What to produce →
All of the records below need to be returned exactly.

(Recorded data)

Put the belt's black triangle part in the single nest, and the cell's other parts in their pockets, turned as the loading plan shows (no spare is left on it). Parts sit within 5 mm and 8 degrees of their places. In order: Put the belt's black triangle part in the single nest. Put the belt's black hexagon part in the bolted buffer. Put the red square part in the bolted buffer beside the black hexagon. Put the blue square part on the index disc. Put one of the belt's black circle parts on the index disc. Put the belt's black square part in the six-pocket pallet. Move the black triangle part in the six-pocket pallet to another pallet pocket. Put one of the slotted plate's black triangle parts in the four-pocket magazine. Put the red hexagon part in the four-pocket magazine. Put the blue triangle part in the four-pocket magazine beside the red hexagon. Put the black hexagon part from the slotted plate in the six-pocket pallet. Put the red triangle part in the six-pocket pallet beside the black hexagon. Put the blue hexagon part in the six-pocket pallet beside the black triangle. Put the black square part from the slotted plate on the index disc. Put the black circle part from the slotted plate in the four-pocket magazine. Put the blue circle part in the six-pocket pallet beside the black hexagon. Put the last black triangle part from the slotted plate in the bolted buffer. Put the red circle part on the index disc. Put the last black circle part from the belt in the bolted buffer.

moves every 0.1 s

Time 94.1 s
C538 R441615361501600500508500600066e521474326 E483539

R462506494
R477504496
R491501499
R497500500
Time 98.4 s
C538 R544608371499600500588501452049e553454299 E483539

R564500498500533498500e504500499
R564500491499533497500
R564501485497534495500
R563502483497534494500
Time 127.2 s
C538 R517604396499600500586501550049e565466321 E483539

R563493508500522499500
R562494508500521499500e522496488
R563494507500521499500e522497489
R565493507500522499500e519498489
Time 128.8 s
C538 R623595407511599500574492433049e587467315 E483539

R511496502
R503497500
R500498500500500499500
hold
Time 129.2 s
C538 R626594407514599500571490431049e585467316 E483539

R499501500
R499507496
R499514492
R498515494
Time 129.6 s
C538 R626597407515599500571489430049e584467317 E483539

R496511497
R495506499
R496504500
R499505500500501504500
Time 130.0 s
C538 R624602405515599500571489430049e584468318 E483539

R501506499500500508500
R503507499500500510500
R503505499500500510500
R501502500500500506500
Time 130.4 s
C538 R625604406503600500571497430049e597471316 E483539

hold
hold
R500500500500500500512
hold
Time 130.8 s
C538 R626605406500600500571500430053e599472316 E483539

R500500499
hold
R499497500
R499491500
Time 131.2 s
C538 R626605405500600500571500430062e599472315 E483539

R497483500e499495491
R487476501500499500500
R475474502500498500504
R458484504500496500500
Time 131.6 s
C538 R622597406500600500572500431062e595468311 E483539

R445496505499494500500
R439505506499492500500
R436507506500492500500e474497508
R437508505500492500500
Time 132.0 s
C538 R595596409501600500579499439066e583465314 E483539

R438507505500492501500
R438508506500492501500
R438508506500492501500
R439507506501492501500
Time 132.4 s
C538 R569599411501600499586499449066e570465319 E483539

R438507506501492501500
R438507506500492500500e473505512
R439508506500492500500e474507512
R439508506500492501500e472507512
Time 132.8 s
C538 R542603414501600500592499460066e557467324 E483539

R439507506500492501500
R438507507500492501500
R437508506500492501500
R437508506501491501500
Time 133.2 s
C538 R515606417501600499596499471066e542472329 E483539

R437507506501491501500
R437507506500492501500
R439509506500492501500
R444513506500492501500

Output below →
Put the belt's black triangle part in the single nest, and the cell's other parts in their pockets, turned as the loading plan shows (no spare is left on it). Parts sit within 5 mm and 8 degrees of their places. In order: Put the belt's black triangle part in the single nest. Put the belt's black hexagon part in the bolted buffer. Put the red square part in the bolted buffer beside the black hexagon. Put the blue square part on the index disc. Put one of the belt's black circle parts on the index disc. Put the belt's black square part in the six-pocket pallet. Move the black triangle part in the six-pocket pallet to another pallet pocket. Put one of the slotted plate's black triangle parts in the four-pocket magazine. Put the red hexagon part in the four-pocket magazine. Put the blue triangle part in the four-pocket magazine beside the red hexagon. Put the black hexagon part from the slotted plate in the six-pocket pallet. Put the red triangle part in the six-pocket pallet beside the black hexagon. Put the blue hexagon part in the six-pocket pallet beside the black triangle. Put the black square part from the slotted plate on the index disc. Put the black circle part from the slotted plate in the four-pocket magazine. Put the blue circle part in the six-pocket pallet beside the black hexagon. Put the last black triangle part from the slotted plate in the bolted buffer. Put the red circle part on the index disc. Put the last black circle part from the belt in the bolted buffer.

moves every 0.1 s

Time 94.1 s
C538 R441615361501600500508500600066e521474326 E483539

R462506494
R477504496
R491501499
R497500500
Time 98.4 s
C538 R544608371499600500588501452049e553454299 E483539

R564500498500533498500e504500499
R564500491499533497500
R564501485497534495500
R563502483497534494500
Time 127.2 s
C538 R517604396499600500586501550049e565466321 E483539

R563493508500522499500
R562494508500521499500e522496488
R563494507500521499500e522497489
R565493507500522499500e519498489
Time 128.8 s
C538 R623595407511599500574492433049e587467315 E483539

R511496502
R503497500
R500498500500500499500
hold
Time 129.2 s
C538 R626594407514599500571490431049e585467316 E483539

R499501500
R499507496
R499514492
R498515494
Time 129.6 s
C538 R626597407515599500571489430049e584467317 E483539

R496511497
R495506499
R496504500
R499505500500501504500
Time 130.0 s
C538 R624602405515599500571489430049e584468318 E483539

R501506499500500508500
R503507499500500510500
R503505499500500510500
R501502500500500506500
Time 130.4 s
C538 R625604406503600500571497430049e597471316 E483539

hold
hold
R500500500500500500512
hold
Time 130.8 s
C538 R626605406500600500571500430053e599472316 E483539

R500500499
hold
R499497500
R499491500
Time 131.2 s
C538 R626605405500600500571500430062e599472315 E483539

R497483500e499495491
R487476501500499500500
R475474502500498500504
R458484504500496500500
Time 131.6 s
C538 R622597406500600500572500431062e595468311 E483539

R445496505499494500500
R439505506499492500500
R436507506500492500500e474497508
R437508505500492500500
Time 132.0 s
C538 R595596409501600500579499439066e583465314 E483539

R438507505500492501500
R438508506500492501500
R438508506500492501500
R439507506501492501500
Time 132.4 s
C538 R569599411501600499586499449066e570465319 E483539

R438507506501492501500
R438507506500492500500e473505512
R439508506500492500500e474507512
R439508506500492501500e472507512
Time 132.8 s
C538 R542603414501600500592499460066e557467324 E483539

R439507506500492501500
R438507507500492501500
R437508506500492501500
R437508506501491501500
Time 133.2 s
C538 R515606417501600499596499471066e542472329 E483539

R437507506501491501500
R437507506500492501500
R439509506500492501500
R444513506500492501500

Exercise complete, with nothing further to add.